La manne pétrolière, exploitée depuis les années 1990, a enrichi le clan. Les compagnies pétrolières ont effectué des paiements directs sur leurs comptes personnels, comme l’ont révélé des enquêteurs américains. Les entreprises de la famille contrôlent aussi des pans entiers de l’économie.

Teodorín est vu comme l’héritier désigné, bien que Gabriel Mbega Obiang, son demi-frère et ministre du pétrole, soit un rival potentiel.

Mais la corruption ne prospère pas seule : des complices internationaux — banquiers, multinationales, intermédiaires — ont permis le détournement et le blanchiment de l’argent.

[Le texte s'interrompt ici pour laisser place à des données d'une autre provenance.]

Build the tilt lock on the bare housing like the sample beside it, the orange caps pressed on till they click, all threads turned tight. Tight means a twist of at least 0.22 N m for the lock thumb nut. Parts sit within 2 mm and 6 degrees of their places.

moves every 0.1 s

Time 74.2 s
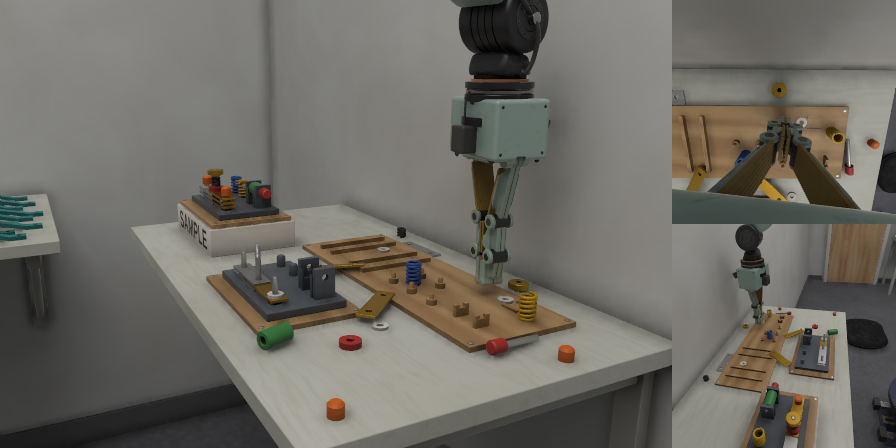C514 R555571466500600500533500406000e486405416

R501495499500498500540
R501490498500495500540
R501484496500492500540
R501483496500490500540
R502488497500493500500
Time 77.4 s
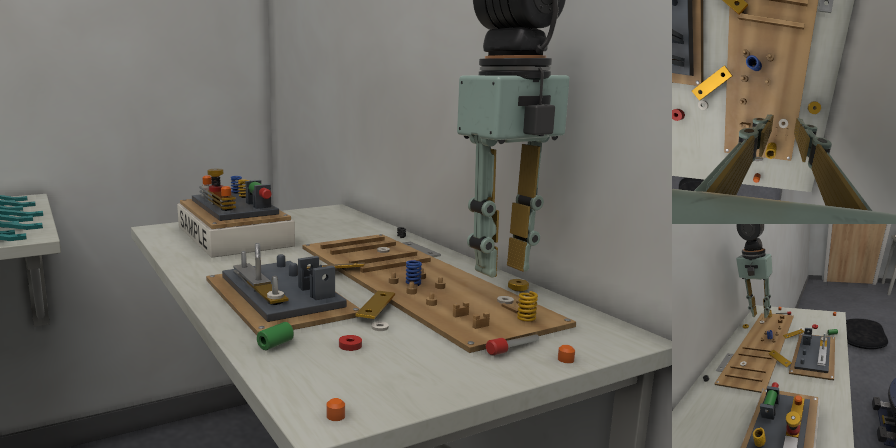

En 2014, un rapport du Sénat américain sur le scandale de la Riggs Bank incite les compagnies pétrolières à divulguer les paiements faits à la famille Obiang.
En 2017, un autre rapport mentionne des transferts suspects via Wachovia ou Citibank.
En France, le juge critique la Société Générale et la Banque de France pour leur rôle dans la dissimulation des fonds publics.

Rien pour le peuple

Pendant que l’élite s’enrichit, le peuple équato-guinéen vit une pauvreté extrême.

Pendant que 700 millions USD dorment dans les banques étrangères :

  • Une fille née en Guinée équatoriale risque de mourir avant 5 ans (taux de mortalité parmi les plus élevés au monde).
  • Seule 1 école sur 4 a accès à l’eau potable.
  • Si cette élève tombe enceinte, elle sera exclue du système scolaire.
  • Moins de 15 % des élèves accèdent à l’université.
  • Même dans la fonction publique, le salaire ne dépasse pas 200 USD/mois.
  • L’espérance de vie des femmes plafonne à 57 ans.

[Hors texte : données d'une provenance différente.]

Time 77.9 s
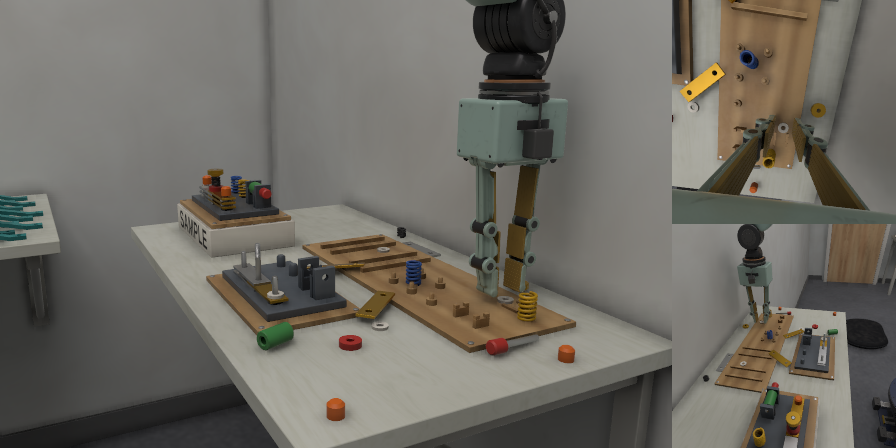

Et si elle ose se plaindre, elle risque la prison, la torture ou les représailles familiales. Les violations des droits humains sont systématiques : exécutions extrajudiciaires, torture, censure. Cela a été dénoncé par le Comité des droits de l’homme de l’ONU et l’American Bar Association.


Ce que les médias ne racontent pas

Quand les gros titres parlent de la dernière montre ou Lamborghini de Teodorín, ils ne disent rien des milliers d’enfants sans eau, soins ou éducation.

Teodorín ne fait pas partie des ¾ d’Équato-Guinéens pauvres. Mais chaque photo publiée de ses vacances de luxe est payée, indirectement, par son peuple.

Et pourtant, 92 000 personnes aiment ses publications.